Modern boundaries maintain and destroy complex multilingual histories. In India today, bilingualism has surrendered to a diglossia whose vocabulary is an Internet English percolating from oft-uncredited African American English. To censure a younger generation for stripping language would be unfair. “Brat” is often considered to be derived from the Celtic Old Irish “bratt” meaning “cloth” but could also have emerged from the Marathi-Bangla “vratyal brattyo” for “disobedient child”; “brat” today has different connotations for parents who use it to describe their wilful teenagers who use it to describe their wilful summers. “kamala IS brat,” tweeted British Indian-origin singer Charli XCX in 2024; the Indian-American presidential candidate Kamala Harris’s social media team changed their page backdrop to lime-green soon after to capitalize on this moment of popular culture. 

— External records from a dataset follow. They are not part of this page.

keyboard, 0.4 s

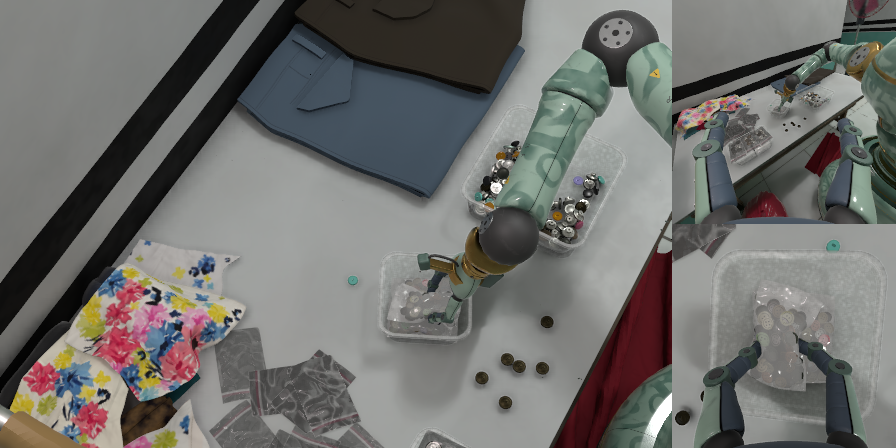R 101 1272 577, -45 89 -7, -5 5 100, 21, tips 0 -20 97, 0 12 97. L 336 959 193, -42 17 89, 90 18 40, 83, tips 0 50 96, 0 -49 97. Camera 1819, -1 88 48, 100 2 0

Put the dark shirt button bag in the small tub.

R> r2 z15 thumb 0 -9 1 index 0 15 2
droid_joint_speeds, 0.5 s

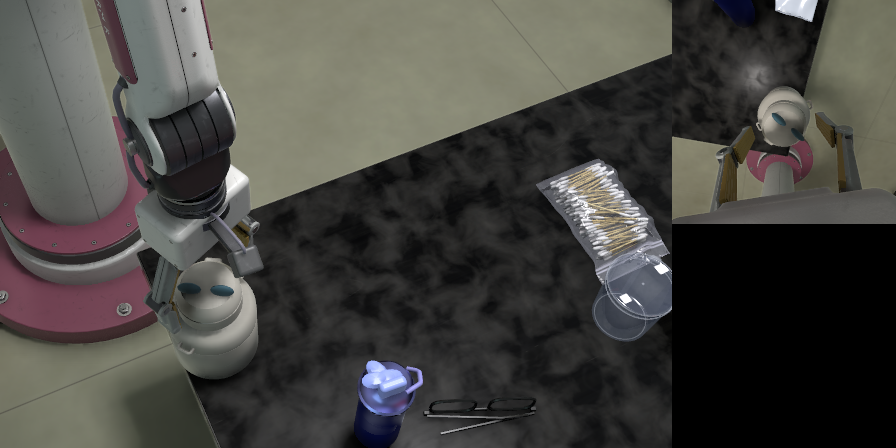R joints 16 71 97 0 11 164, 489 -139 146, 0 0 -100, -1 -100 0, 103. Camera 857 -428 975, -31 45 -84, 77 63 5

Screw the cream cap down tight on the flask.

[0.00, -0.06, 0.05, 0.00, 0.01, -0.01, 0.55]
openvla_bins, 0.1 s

We are all migrants. As globalization accelerates again in this decade of large language machines, our accents are code-switching out of polyphonic plurality. “Some people feel embarrassed of speaking in their mother tongue because they think it’s a villager’s language; it doesn’t seem as polished as English or Hindi,” says YouTuber India in Pixels in a video on Awadhi. Hopefully this will not always be true. “Ganwaar” has become an insult in the same way as being reminded of your auqaat. But time could return these words to their origins. In the meanwhile, the song of language echoes — discordant, eternal, re-sounding in the stillness of yesterday and tomorrow.